The model is built on top of Wan-2.1-T2V-14B, adapted into an autoregressive generator via Unified History Injection - a technique that feeds historical clean frames alongside the noisy segment being denoised, allowing the bidirectional base to function autoregressively.
Key Specifications
| Specification | Details |
|---|---|
| Provider | Peking University / ByteDance / Canva / Chengdu Anu Intelligence |
| Model Family | Helios |
| Parameters | 14B (active for all inference) |
| Max Video Length | 1452 frames (~60 seconds at 24 FPS) |
| Resolution | 384 x 640 pixels |
| Training Data | 800,000 video clips (under 10 seconds each) |
| Supported Tasks | Text-to-Video, Image-to-Video, Video-to-Video |
| License | Apache 2.0 |
| Release Date | March 4, 2026 |
| Pricing | Free (open weights) |
| Min VRAM (low-mode) | ~6 GB (Group Offloading enabled) |
| Recommended HW | Single NVIDIA H100 |
Three variants are available: Helios-Base (50 sampling steps, maximum quality), Helios-Mid (intermediate, uses CFG-Zero for ~2x speedup), and Helios-Distilled (3 sampling steps, real-time via adversarial distillation). All three are open on HuggingFace.
Benchmark Performance
Helios was assessed on HeliosBench, a custom test dataset of 240 prompts built by the authors because no existing public benchmark covers real-time long-video generation. That's worth flagging: these are author-run benchmarks, not independent third-party evaluations. Take the numbers at face value for now.
| Model | Parameters | FPS (H100) | Short Video Score (81f) | Long Video Score (1440f) |
|---|---|---|---|---|
| Helios-Distilled | 14B | 19.53 | 6.00 | 6.94 |
| Reward Forcing | 1.3B | 22.13 | 5.71 | 6.88 |
| SANA Video Long | 2B | 13.24 | 5.65 | 6.41 |
| Krea-RealTime-14B | 14B | 6.70 | 5.88 | 6.52 |
| Wan 2.1 14B (base) | 14B | <1 | 6.02 | 4.90 |
The most interesting comparison is against Wan 2.1 14B, the base model Helios was initialized from.
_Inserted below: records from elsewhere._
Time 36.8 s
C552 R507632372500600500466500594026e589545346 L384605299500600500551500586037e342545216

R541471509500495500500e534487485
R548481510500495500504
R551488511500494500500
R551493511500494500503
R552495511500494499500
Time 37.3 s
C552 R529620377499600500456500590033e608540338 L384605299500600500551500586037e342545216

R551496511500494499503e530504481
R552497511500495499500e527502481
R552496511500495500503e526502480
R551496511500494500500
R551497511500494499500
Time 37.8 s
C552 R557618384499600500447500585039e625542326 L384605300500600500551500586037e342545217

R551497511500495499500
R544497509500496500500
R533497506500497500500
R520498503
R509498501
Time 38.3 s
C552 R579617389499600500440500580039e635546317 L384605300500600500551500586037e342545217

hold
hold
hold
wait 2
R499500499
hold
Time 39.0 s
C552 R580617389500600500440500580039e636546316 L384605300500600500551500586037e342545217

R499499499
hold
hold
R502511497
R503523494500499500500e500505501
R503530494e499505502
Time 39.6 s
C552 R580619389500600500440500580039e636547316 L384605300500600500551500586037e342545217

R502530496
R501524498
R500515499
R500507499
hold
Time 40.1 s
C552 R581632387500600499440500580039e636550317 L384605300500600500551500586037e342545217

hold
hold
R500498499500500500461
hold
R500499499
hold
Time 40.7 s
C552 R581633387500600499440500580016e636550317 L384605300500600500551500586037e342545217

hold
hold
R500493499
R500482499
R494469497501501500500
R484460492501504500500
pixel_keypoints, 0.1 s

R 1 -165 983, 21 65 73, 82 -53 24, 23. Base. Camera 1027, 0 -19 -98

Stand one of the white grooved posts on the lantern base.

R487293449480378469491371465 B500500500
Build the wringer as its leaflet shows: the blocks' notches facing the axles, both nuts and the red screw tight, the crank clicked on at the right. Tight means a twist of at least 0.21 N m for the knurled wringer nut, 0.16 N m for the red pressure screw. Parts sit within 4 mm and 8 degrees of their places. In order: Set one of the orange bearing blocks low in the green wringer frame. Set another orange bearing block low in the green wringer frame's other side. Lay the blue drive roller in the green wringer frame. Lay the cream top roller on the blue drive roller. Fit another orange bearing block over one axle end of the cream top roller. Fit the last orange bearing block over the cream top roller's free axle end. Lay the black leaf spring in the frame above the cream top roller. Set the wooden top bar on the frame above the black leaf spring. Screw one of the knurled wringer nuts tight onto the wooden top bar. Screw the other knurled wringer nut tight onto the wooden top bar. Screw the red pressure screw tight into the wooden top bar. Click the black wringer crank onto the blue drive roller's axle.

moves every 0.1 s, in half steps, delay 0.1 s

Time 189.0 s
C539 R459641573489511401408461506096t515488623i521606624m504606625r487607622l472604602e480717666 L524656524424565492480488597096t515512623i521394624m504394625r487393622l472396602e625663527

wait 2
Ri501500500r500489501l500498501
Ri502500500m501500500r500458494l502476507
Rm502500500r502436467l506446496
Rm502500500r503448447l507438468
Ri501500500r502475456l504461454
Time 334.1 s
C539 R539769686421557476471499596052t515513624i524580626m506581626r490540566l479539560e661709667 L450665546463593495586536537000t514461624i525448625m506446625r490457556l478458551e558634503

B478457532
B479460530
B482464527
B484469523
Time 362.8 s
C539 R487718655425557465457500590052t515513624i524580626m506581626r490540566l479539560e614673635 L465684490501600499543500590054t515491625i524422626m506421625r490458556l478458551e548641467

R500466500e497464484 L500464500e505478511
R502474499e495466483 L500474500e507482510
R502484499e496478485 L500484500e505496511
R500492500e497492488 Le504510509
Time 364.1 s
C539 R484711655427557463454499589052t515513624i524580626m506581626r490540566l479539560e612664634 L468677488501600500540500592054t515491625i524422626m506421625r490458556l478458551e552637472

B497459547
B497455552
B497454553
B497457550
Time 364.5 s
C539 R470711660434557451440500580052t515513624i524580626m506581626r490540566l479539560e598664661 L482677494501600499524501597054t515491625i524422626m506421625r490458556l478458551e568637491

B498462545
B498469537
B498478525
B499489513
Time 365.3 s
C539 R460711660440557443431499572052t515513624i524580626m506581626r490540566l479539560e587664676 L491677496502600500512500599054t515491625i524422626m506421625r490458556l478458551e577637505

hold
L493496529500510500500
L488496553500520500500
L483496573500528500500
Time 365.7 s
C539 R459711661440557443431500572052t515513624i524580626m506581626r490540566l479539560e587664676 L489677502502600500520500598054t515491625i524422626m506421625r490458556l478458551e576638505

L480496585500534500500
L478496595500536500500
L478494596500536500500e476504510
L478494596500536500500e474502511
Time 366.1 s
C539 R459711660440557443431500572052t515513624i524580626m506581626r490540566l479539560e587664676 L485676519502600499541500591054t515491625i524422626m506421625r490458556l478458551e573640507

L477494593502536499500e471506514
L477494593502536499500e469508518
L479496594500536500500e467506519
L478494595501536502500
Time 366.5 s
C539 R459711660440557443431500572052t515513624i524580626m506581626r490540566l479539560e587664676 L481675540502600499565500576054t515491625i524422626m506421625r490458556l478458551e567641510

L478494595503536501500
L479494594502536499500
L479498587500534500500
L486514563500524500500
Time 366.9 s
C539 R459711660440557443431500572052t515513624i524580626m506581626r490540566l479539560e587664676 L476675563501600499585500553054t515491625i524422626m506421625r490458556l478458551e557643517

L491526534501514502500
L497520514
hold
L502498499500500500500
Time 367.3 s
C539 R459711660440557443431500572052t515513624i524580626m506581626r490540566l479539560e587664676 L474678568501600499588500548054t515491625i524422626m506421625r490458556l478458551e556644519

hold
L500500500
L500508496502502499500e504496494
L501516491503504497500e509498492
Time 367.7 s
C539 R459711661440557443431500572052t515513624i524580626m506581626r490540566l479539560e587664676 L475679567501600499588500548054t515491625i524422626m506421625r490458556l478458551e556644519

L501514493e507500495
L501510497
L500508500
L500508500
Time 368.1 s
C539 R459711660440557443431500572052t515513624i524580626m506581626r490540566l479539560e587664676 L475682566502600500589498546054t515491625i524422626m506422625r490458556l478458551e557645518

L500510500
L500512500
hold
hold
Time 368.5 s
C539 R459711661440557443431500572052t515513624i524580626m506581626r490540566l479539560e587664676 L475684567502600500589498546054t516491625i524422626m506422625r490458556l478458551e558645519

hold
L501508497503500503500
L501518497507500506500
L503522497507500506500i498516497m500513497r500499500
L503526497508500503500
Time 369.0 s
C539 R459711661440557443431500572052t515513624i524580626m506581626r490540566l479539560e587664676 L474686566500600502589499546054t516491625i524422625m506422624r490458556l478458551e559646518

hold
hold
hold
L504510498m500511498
Helios-Distilled runs 52x faster (19.53 vs <1 FPS) and scores higher on long-video generation (6.94 vs 4.90), which is the task where temporal drift matters most. On short video, the base Wan model edges ahead by 0.02 points - essentially tied.
Against Reward Forcing (1.3B), which is the fastest open model at 22.13 FPS, Helios trades 2.6 FPS for substantially better long-video quality. The 200-person user study confirms this: Helios wins 70-92.5% of pairwise comparisons on long video and 56-99.2% on short video across tested prompts.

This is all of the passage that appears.